Saturday, February 19, 2005

Empire Wars Chronicles

Two days ago I wrote up a short instruction for what will be the 2005 Empire Wars Ladder Tournament, which is a way of keeping score of all "official" games that happen this year. The scoring is a +/- scheme that encourages players even if they can't "win" a particular game... there are degrees of losing. Hopefully this will be a good way to get people interested in the game. I also wrote up an optional rule for a random starting bonus... essentially a racial trait system.

Tonight at Drexoll I played that "other" space empire game, the recently released third edition of Twilight Imperium. Believe it or not, this game takes longer to play than Empire Wars, which is heartening to see. TI gets a mixed review from me, though I'll definitely play it again at least once.

Sunday, February 13, 2005

Empire Wars Chronicles

I was supposed to play a game with Chris Q and Chris D today at Q's place but D managed to screw everything up by hosting a small party/game night at his place. Small but too big for me with plenty of girlfriends around to screw up any possibility of EW. I was going to go anyway but I had a commitment from Ziggy to play as well and I would have felt bad about abandoning it. So we decided to play at the armoury. Ziggy brought his friend Blake and I voluntold two troops to play (actually they were enthusiastic). So we had a 5 player game with 3 new players.

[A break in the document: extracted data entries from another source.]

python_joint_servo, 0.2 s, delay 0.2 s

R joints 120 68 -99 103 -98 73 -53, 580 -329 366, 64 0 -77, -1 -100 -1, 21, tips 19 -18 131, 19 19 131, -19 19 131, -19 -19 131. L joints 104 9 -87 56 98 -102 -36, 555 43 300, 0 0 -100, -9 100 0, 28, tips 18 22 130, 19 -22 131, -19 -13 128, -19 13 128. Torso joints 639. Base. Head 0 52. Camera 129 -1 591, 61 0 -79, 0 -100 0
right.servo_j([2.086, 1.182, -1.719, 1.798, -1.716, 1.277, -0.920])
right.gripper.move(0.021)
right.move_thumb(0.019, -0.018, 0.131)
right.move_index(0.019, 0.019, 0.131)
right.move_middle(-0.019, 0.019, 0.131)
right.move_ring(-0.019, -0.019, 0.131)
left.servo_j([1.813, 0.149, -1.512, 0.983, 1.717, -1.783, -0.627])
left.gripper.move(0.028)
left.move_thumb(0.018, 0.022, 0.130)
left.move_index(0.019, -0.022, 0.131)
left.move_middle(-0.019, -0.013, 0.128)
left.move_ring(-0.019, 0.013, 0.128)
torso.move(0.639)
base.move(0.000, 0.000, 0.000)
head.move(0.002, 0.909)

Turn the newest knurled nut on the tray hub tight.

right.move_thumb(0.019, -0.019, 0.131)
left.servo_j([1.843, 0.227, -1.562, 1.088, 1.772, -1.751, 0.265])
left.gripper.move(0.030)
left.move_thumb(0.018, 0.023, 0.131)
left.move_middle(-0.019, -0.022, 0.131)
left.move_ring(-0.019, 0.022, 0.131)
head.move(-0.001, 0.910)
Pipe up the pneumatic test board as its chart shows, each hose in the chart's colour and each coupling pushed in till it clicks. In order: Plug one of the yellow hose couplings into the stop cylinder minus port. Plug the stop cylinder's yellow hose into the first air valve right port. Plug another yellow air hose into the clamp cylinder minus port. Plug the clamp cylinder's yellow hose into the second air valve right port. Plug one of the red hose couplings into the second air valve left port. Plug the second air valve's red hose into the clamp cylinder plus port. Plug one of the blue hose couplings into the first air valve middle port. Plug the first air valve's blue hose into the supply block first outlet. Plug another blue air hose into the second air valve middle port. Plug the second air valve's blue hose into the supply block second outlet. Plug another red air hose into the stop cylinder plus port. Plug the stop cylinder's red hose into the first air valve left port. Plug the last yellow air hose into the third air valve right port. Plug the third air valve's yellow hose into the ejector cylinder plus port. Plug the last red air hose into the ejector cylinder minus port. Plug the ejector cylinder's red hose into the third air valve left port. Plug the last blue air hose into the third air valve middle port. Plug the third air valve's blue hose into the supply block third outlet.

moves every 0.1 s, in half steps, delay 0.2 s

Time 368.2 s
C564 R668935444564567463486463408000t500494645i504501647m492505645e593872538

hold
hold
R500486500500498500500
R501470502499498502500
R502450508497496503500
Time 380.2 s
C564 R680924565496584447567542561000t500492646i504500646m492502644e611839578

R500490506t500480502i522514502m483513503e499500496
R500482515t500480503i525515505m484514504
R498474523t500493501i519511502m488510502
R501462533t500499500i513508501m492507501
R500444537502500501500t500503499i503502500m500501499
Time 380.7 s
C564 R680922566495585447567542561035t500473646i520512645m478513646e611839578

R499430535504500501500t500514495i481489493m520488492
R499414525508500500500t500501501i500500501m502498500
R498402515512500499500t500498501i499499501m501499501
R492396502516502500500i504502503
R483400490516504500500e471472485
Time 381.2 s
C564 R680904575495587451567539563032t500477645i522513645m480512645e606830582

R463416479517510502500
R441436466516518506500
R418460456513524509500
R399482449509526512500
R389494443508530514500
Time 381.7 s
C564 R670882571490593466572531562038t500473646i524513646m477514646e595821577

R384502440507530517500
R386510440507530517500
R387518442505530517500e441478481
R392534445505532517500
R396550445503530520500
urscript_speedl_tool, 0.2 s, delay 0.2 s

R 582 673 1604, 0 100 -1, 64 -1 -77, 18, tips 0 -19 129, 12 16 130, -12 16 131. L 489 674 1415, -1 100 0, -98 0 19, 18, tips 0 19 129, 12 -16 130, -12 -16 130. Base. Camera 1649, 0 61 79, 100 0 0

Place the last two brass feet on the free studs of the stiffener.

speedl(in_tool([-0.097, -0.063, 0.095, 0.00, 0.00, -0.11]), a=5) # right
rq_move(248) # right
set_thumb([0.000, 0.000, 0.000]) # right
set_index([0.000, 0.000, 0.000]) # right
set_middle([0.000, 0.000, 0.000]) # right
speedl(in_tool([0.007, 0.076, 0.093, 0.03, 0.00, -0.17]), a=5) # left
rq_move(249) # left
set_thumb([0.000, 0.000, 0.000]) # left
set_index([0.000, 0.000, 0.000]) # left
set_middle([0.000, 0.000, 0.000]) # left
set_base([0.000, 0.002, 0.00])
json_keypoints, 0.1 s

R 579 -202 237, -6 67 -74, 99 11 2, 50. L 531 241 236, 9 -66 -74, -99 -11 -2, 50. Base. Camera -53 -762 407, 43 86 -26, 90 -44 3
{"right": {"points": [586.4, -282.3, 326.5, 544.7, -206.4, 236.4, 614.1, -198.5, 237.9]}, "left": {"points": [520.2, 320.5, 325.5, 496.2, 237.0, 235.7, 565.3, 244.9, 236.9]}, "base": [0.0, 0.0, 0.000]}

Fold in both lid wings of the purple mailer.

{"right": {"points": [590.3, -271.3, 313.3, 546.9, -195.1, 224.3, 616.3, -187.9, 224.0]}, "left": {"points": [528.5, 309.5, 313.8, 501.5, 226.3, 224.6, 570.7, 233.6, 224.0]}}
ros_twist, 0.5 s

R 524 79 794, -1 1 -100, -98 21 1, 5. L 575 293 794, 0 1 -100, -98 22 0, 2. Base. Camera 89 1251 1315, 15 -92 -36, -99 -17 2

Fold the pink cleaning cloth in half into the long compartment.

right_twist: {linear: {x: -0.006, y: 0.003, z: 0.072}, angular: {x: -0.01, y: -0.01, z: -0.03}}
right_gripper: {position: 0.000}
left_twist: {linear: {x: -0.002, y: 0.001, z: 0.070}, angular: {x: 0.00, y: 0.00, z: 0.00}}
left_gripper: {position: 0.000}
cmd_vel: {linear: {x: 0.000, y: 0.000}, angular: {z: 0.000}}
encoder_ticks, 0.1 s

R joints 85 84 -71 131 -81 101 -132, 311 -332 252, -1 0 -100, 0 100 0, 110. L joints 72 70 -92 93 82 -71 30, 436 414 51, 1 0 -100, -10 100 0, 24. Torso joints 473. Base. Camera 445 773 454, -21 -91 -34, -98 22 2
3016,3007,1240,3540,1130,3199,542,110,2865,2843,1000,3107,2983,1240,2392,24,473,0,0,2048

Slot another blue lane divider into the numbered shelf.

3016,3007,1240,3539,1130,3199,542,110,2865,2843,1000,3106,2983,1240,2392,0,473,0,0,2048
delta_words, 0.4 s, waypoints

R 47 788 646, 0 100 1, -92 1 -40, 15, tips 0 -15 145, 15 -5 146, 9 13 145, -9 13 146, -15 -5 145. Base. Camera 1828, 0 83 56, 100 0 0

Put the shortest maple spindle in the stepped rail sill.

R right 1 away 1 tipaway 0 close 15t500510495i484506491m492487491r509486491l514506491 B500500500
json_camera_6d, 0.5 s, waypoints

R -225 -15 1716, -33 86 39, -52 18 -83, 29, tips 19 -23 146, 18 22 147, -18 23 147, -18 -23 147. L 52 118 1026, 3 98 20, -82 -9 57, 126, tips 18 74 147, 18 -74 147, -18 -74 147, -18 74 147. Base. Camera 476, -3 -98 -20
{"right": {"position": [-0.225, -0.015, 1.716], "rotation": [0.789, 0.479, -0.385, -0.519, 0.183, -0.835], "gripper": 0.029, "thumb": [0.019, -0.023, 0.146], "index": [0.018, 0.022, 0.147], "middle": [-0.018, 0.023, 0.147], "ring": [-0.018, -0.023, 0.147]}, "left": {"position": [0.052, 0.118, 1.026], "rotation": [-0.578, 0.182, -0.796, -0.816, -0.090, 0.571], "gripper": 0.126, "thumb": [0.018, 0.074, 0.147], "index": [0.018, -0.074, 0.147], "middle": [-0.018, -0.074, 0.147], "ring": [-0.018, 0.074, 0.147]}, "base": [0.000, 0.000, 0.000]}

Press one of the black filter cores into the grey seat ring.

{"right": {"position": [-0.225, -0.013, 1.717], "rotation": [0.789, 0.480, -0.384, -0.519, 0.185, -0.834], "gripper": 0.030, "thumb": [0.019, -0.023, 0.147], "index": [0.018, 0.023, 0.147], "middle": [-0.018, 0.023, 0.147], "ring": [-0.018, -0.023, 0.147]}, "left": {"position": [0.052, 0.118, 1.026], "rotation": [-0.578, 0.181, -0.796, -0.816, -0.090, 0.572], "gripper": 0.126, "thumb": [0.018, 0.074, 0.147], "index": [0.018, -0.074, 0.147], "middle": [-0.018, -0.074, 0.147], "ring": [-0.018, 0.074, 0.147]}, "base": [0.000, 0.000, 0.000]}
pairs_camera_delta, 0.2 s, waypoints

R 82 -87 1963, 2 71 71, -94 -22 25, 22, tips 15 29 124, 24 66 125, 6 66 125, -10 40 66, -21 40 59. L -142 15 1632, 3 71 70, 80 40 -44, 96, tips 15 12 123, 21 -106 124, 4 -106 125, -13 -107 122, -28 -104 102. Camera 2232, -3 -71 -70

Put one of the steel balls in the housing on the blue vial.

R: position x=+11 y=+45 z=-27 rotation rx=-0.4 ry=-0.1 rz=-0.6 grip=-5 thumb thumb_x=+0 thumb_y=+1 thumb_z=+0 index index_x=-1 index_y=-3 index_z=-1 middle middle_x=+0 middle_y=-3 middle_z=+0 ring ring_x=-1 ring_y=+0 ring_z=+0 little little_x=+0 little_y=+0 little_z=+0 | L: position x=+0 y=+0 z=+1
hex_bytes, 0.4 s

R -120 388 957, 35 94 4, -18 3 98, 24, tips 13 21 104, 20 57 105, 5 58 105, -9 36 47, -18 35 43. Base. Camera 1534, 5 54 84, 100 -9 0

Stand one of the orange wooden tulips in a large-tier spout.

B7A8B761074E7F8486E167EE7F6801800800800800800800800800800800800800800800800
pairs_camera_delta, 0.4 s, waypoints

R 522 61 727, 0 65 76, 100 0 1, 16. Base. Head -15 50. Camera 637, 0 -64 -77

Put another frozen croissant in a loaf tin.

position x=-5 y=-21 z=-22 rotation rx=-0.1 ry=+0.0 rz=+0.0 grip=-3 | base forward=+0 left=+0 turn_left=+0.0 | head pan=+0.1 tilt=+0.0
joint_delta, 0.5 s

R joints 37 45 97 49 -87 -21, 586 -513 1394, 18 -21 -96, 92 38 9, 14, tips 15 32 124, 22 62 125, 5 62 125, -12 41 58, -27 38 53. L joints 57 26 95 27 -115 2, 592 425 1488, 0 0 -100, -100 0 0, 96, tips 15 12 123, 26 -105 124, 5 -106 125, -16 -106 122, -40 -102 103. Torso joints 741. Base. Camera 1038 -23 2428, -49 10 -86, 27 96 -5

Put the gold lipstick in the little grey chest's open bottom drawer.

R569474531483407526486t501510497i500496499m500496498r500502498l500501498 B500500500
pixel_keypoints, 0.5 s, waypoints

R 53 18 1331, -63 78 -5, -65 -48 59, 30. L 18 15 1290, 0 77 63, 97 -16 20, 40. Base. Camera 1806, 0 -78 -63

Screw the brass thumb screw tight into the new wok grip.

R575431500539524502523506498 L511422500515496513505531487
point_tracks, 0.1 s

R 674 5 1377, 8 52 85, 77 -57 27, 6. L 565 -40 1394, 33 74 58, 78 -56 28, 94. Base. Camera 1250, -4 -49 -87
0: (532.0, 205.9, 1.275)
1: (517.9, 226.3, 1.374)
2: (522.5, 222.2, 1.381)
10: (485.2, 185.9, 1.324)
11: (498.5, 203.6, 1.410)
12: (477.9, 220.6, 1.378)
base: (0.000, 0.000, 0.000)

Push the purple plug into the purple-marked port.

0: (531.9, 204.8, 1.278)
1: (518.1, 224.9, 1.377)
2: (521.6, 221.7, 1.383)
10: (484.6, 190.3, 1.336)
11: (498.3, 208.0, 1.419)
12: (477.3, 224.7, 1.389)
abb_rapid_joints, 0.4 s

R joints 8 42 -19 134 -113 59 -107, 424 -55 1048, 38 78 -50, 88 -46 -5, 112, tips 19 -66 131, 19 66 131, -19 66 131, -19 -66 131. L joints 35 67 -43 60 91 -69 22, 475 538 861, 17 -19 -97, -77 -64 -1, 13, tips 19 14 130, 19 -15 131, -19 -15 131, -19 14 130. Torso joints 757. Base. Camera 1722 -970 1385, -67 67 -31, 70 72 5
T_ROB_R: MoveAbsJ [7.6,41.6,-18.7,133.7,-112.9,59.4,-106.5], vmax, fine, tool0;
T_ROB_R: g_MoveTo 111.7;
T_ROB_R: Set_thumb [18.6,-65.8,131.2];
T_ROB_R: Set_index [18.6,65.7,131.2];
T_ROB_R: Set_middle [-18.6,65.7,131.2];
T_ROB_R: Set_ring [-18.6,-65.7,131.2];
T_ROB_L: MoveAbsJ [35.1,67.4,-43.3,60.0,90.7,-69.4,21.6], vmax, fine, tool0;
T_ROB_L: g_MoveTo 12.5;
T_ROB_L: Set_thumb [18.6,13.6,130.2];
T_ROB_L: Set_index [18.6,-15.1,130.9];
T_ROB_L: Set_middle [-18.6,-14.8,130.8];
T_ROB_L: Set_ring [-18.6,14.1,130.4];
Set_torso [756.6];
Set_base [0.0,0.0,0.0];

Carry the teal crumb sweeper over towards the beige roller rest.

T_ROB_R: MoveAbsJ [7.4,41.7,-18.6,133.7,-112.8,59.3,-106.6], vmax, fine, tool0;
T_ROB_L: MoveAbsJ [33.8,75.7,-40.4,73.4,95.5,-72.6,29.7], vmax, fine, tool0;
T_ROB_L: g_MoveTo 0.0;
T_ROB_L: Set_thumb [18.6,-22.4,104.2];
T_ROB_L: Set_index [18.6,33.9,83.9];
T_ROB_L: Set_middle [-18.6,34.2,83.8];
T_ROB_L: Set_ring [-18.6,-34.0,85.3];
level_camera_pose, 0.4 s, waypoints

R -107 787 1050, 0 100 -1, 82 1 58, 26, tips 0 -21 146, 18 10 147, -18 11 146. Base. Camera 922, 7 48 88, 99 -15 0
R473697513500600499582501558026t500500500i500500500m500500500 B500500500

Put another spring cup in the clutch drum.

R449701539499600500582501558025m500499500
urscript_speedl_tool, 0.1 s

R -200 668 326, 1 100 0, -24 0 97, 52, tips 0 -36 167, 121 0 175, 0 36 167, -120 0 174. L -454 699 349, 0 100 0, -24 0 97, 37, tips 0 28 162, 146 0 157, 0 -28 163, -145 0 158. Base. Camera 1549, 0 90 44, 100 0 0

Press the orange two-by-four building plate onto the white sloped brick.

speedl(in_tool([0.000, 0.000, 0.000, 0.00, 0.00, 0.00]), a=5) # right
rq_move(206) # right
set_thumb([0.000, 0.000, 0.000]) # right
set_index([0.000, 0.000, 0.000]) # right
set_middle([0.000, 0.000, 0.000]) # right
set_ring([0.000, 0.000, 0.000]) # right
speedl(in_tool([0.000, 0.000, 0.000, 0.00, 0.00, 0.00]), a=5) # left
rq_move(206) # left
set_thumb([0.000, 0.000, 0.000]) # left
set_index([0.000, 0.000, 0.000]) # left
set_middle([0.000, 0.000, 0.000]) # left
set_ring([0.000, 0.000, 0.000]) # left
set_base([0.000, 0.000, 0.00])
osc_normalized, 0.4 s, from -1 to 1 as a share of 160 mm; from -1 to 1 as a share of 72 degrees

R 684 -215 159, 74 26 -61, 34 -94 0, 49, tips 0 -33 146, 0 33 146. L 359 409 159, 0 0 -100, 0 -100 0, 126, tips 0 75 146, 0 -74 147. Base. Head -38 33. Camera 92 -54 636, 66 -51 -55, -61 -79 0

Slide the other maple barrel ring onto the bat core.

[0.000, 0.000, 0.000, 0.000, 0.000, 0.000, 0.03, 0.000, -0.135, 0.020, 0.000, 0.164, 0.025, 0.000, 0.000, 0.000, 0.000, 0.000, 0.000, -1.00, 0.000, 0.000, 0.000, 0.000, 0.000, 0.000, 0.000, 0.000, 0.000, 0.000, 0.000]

I set it up with 4 regular empires and 1 freelancer (me), with a small amount of terrain. Teaching new players was slow as always but the guys caught on as quick as anyone. All in all we had a pretty awesome game. Joe and Pat formed an alliance right away and I didn't help things by working for them as a scout against Ziggy. Ziggy went for cruisers at the near-total expense of his escort capability so picketing was easy. At the end of the game he ended up losing two systems (one captured, one suicide-raided). Blake was left alone and was focusing on merchant capability. Aside from picketing I engaged in trade with several players. Comments were positive though identifying that combat was slow to resolve. Ziggy brought his laptop but it was too stupid to read my iPod so I couldn't show off/use the Empire Assistant, which everyone admitted would solve the difficult bits quite well. Blake was very enthusiastic about the game in general and talked about coding a purpose-built Empire Assistant. I'll be following up with him probably on Friday and I hope to keep in touch with everyone for future games.

I'm pretty close to the critical mass of experienced players I need to be able to guarantee a regular session. I figure I need 10+ to get 4-6 out on a given day and today was a big step towards that.

Saturday, February 12, 2005

A Little Help?

This afternoon was lovely near-summer weather so I went for a rucksack march (so I was in uniform with 50+ lbs on my back). As I was coming back home I was running through the local high school park and I saw 4 14-15 year old boys running in the field nearby. One of them pushed over the guy in the front and as I was watching them they started to punch him and then started to kick him.

Naturally I turned towards them and started yelling. Just as I was about to throw one of them they started laughing, including the boy being "roughed up".

As it turns out they were conducting a little social experiment. They told me they had been doing this for awhile and I was the first person to actually help the "victim". Everyone else ignored them while one guy apparently ran away. They intended to do all this again with video camera for an amateur documentary.

I was reminded of a study I was told about in 1st year psyche about experiments where they would record people's reactions to someone lying "unconscious" on a downtown sidewalk. Almost no one ever helped.

Not surprising. I end up doing first aid a little more than once a year but I don't think I've ever seen an accident in progress. Each time I have been the first responder even though the accident happened several minutes before.

I'm pretty much wired to react, possibly due to my training (though perhaps not). But I guess the facts of life are that most people would rather look at their shoes than try to help a stranger.